The appeal to both presidents was the second surprise sprung by Pope Francis on a day when his “pilgrimage” assumed seriously political connotations.

Yesterday morning, during a visit to Bethlehem, the pope made an unscheduled and very symbolic stop, alighting from his popemobile to say a prayer at the Israeli-built dividing wall between Bethlehem and Israel, right in front of graffiti which read: “Pope, we need someone to speak about justice.
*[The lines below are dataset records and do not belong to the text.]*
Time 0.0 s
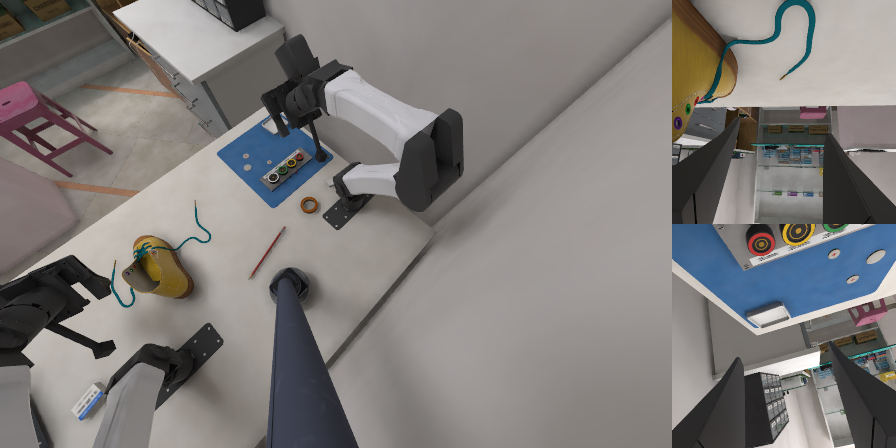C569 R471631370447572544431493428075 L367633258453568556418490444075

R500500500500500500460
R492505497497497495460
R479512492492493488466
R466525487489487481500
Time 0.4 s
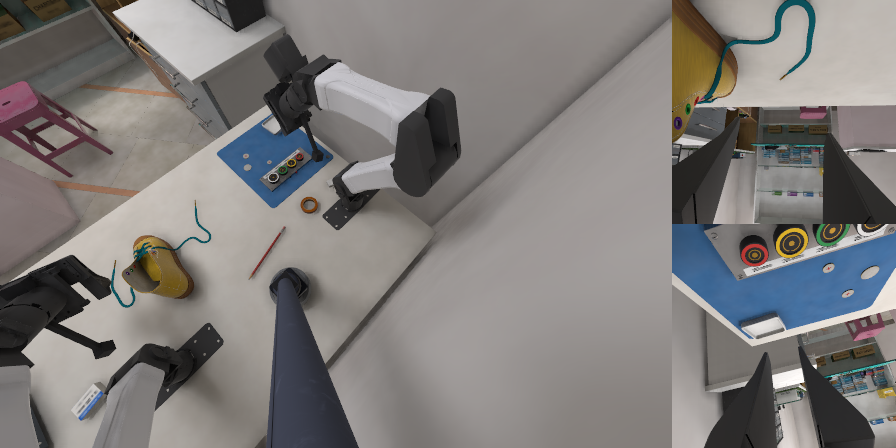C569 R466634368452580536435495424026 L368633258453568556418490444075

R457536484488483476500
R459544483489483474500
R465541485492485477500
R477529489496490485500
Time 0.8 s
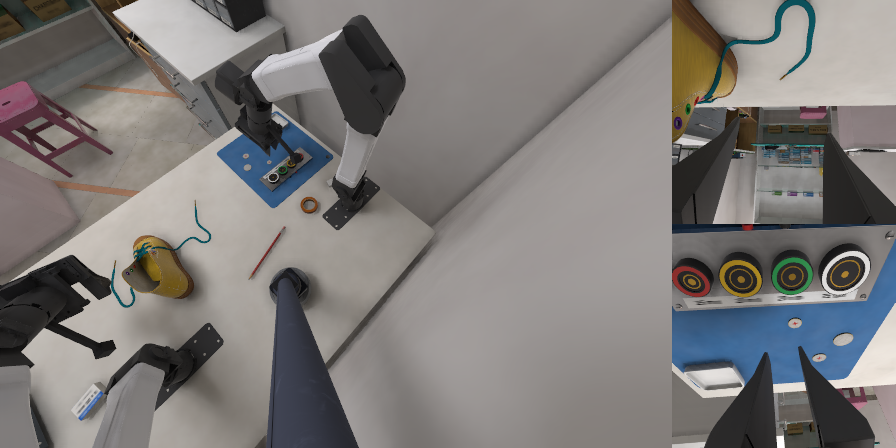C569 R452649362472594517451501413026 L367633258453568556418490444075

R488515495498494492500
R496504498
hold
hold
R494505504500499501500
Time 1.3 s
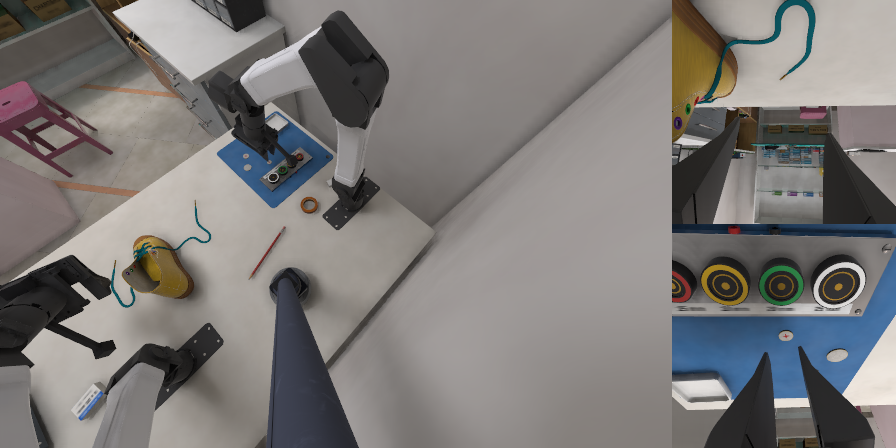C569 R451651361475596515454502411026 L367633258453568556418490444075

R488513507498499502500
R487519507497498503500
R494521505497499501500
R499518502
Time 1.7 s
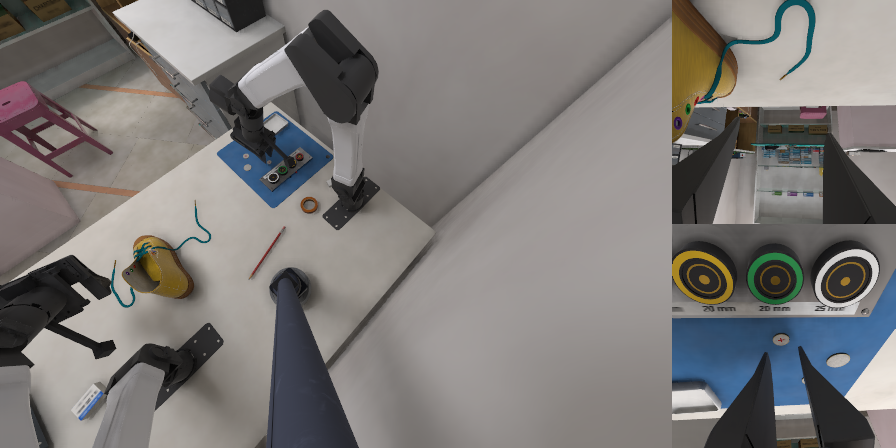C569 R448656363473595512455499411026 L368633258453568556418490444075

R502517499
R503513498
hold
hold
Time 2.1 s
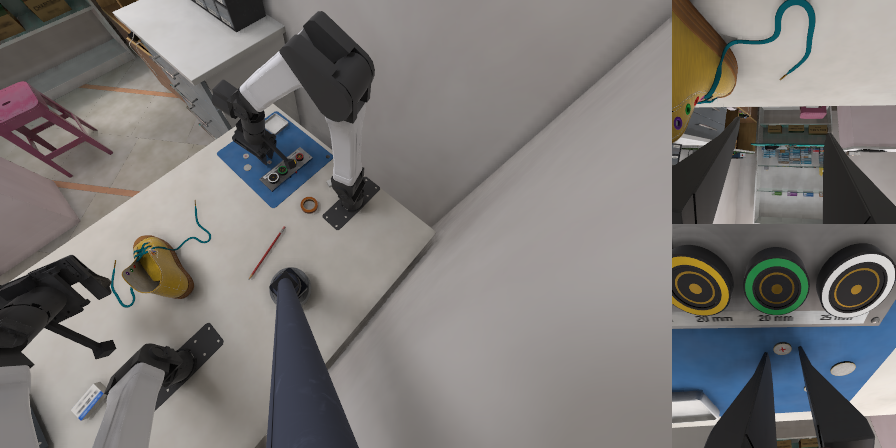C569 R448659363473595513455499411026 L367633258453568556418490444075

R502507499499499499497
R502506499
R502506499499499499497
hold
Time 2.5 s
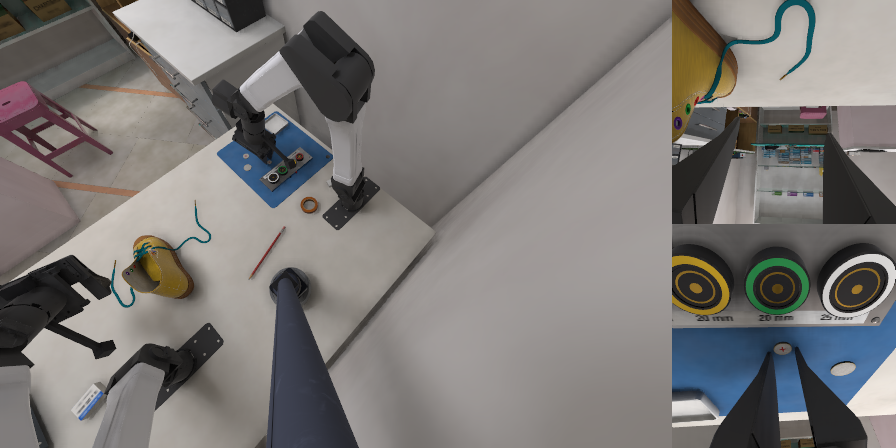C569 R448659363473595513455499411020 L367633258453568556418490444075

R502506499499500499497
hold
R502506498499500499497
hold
Bethlehem looks like the Warsaw ghetto.”

Earlier yesterday morning the pope issued a strong appeal in which he denounced the “increasingly unacceptable” situation of protracted conflict in the Middle East, urging a peace agreement which acknowledges “the right of two states to exist and to live in peace . . . within internationally recognised borders.”

Welcoming Pope Francis to Bethlehem, Mr Abbas thanked him not only for coming to the town but also for agreeing to meet and break bread later with some Palestinian families as well as visit the Palestinian refugee camp of Dheisheh.
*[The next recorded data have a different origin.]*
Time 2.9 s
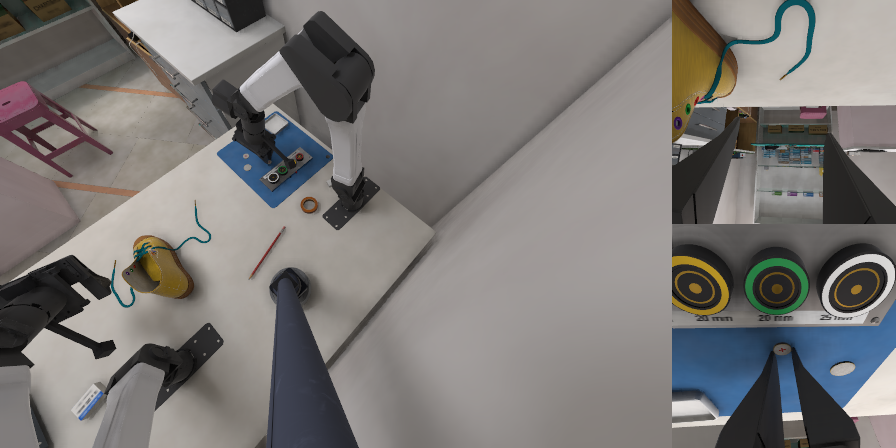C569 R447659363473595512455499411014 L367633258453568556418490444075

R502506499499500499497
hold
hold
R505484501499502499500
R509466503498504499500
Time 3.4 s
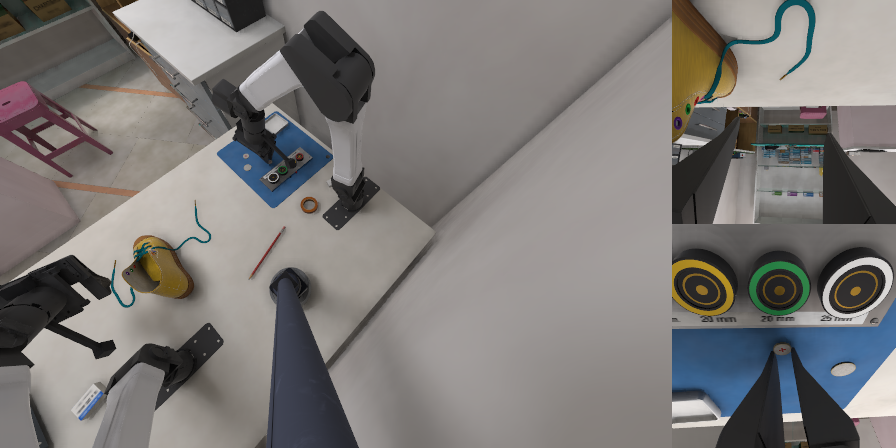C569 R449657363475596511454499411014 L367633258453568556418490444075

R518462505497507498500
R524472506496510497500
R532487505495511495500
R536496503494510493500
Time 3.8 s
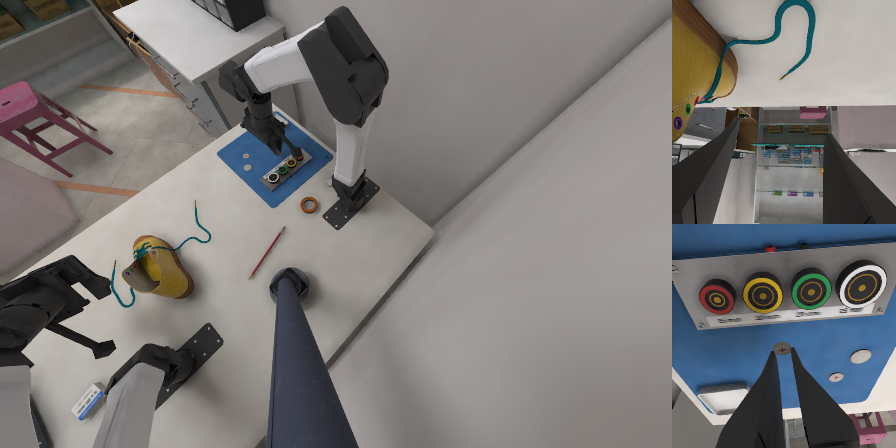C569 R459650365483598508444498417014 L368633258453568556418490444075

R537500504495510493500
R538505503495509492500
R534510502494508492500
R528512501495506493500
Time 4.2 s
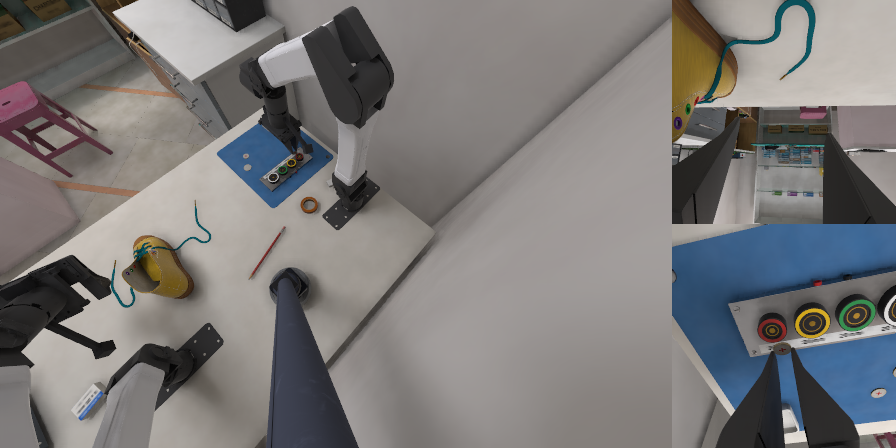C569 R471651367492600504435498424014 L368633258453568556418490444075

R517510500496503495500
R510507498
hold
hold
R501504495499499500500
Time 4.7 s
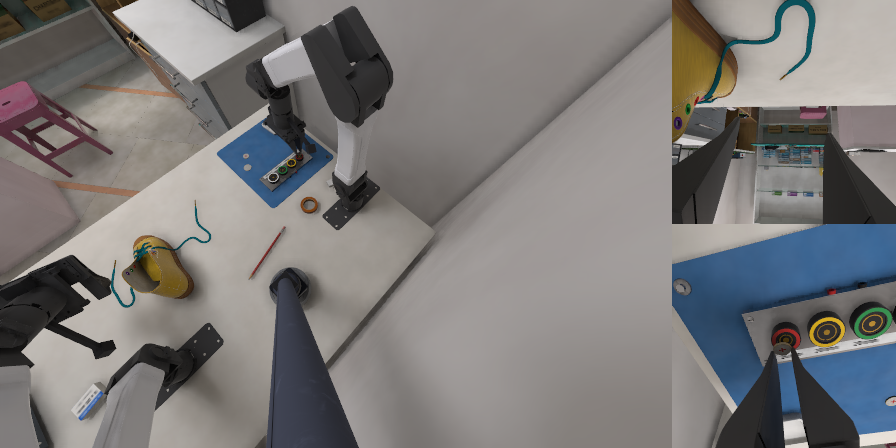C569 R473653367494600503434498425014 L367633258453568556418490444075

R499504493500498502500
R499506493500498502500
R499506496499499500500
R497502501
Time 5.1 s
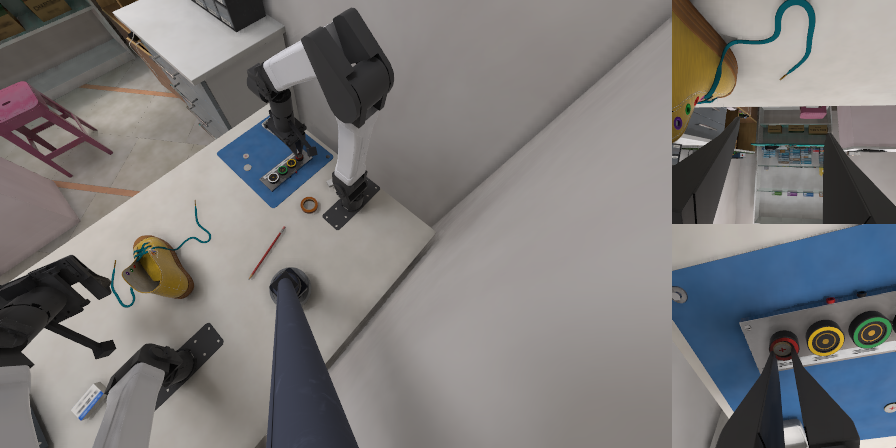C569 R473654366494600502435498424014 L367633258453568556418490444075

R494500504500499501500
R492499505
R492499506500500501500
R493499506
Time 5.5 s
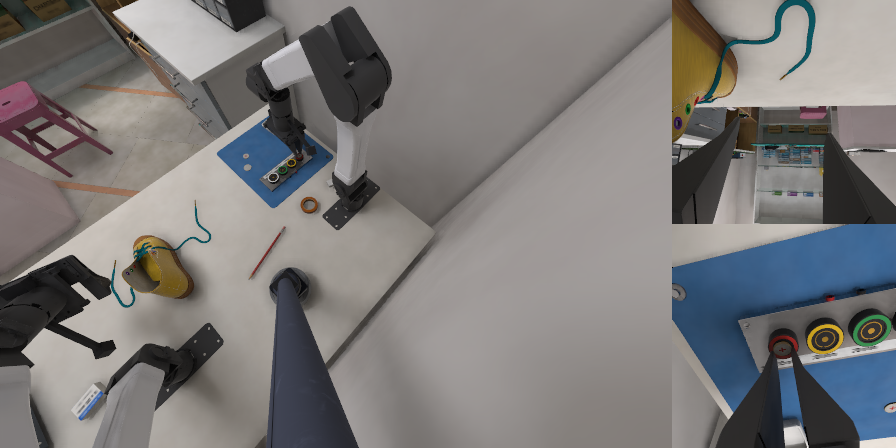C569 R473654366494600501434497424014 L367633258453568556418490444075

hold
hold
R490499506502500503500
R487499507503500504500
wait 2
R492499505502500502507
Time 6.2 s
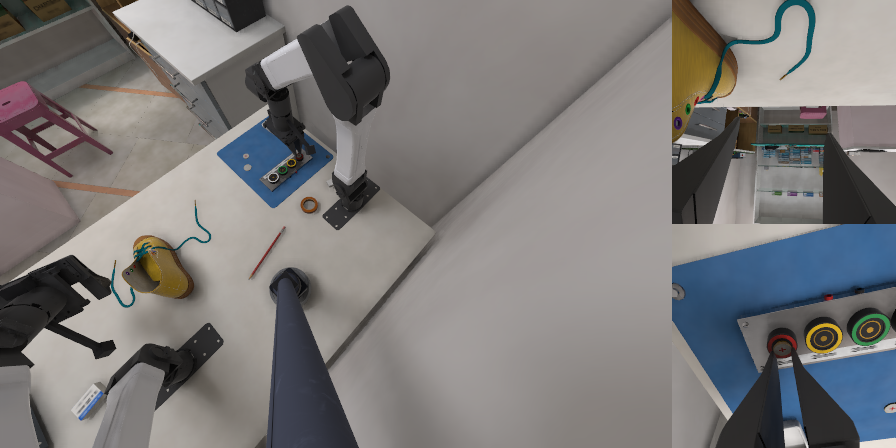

In his homily during Mass in Manger Square,by the Church of the Nativity, the pope also bemoaned the fate of children worldwide, caught up in violence, trafficking and all kinds of exploitation while he affirmed the rights of the “active” Christian community in the Middle East.

Even as that papal Mass was ending, however, there were audible signs of the inter-religious nature of this special land when the Adhan, or the Muslim call to prayer, blasted out over a loudspeaker system beside Manger Square, clashing with the final prayers offered by the pope.

Yesterday evening, the pope arrived in Jerusalem where the arrest of 26 ultra-Orthodox Jews protesting against his presence further underlined the complicated and polemical views that beset this region.